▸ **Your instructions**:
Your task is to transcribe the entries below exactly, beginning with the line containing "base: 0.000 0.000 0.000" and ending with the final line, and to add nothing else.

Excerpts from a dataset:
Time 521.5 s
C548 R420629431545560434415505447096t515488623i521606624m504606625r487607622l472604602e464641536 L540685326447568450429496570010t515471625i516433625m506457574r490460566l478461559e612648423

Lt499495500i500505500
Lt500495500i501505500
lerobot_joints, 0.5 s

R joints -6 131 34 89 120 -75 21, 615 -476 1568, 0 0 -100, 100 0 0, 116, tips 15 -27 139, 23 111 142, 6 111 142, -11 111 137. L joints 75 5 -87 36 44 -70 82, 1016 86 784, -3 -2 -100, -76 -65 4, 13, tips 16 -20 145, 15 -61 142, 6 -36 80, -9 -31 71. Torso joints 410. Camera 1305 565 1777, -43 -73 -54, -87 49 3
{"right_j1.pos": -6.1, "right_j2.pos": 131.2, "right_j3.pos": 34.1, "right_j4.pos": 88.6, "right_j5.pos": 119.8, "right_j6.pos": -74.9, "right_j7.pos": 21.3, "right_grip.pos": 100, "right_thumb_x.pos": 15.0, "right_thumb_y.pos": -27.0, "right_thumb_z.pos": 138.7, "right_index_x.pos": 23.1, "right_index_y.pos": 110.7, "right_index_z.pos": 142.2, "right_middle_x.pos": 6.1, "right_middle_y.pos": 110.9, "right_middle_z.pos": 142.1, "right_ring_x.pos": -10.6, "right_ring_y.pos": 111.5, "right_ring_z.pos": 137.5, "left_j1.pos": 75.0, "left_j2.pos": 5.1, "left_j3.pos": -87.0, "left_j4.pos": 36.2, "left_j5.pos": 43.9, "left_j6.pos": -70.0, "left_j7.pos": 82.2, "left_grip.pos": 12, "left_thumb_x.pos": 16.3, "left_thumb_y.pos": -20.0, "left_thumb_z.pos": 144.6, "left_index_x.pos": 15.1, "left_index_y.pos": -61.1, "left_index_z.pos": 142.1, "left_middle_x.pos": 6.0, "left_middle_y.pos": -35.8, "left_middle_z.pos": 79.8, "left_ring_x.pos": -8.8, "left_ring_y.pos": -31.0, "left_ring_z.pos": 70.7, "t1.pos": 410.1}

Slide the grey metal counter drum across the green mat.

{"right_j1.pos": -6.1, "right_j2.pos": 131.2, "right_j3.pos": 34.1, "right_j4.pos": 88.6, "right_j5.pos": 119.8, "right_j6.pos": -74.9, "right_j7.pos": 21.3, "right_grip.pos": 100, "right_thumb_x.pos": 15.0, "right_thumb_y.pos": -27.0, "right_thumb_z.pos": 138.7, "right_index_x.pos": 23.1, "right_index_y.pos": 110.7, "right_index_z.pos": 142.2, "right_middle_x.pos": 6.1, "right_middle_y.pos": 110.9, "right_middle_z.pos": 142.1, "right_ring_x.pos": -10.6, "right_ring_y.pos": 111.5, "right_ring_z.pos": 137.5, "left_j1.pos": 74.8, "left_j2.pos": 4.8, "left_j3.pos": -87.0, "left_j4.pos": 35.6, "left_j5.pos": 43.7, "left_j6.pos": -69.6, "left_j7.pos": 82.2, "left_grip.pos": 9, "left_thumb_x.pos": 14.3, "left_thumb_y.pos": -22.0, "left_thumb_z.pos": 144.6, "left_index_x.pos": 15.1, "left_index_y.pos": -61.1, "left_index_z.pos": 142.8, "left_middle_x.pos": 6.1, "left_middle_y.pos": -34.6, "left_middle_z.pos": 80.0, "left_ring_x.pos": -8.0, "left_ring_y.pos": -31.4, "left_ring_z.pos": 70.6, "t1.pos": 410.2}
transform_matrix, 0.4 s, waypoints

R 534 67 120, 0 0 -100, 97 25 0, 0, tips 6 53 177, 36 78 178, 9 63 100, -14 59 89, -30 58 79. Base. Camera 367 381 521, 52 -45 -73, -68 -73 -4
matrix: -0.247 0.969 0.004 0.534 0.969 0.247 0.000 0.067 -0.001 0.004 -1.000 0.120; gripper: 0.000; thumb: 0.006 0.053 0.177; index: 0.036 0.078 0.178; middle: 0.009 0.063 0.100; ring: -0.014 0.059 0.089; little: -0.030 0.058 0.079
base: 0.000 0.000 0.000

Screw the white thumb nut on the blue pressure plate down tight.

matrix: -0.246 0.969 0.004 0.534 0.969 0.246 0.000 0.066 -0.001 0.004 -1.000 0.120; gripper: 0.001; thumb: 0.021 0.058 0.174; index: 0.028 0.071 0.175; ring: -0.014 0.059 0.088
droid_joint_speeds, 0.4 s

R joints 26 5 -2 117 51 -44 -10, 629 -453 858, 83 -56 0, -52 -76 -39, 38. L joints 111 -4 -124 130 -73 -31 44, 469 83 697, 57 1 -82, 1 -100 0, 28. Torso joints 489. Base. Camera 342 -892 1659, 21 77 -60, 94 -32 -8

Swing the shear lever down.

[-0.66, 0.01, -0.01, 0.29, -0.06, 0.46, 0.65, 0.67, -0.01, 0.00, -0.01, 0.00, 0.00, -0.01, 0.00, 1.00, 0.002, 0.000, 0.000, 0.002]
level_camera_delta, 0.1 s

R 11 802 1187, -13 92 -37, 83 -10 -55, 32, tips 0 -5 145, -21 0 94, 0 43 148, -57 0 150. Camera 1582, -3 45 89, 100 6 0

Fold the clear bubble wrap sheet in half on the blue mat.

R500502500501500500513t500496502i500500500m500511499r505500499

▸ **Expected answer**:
base: 0.000 0.000 0.000

Screw the white thumb nut on the blue pressure plate down tight.

matrix: -0.246 0.969 0.004 0.534 0.969 0.246 0.000 0.066 -0.001 0.004 -1.000 0.120; gripper: 0.001; thumb: 0.021 0.058 0.174; index: 0.028 0.071 0.175; ring: -0.014 0.059 0.088
droid_joint_speeds, 0.4 s

R joints 26 5 -2 117 51 -44 -10, 629 -453 858, 83 -56 0, -52 -76 -39, 38. L joints 111 -4 -124 130 -73 -31 44, 469 83 697, 57 1 -82, 1 -100 0, 28. Torso joints 489. Base. Camera 342 -892 1659, 21 77 -60, 94 -32 -8

Swing the shear lever down.

[-0.66, 0.01, -0.01, 0.29, -0.06, 0.46, 0.65, 0.67, -0.01, 0.00, -0.01, 0.00, 0.00, -0.01, 0.00, 1.00, 0.002, 0.000, 0.000, 0.002]
level_camera_delta, 0.1 s

R 11 802 1187, -13 92 -37, 83 -10 -55, 32, tips 0 -5 145, -21 0 94, 0 43 148, -57 0 150. Camera 1582, -3 45 89, 100 6 0

Fold the clear bubble wrap sheet in half on the blue mat.

R500502500501500500513t500496502i500500500m500511499r505500499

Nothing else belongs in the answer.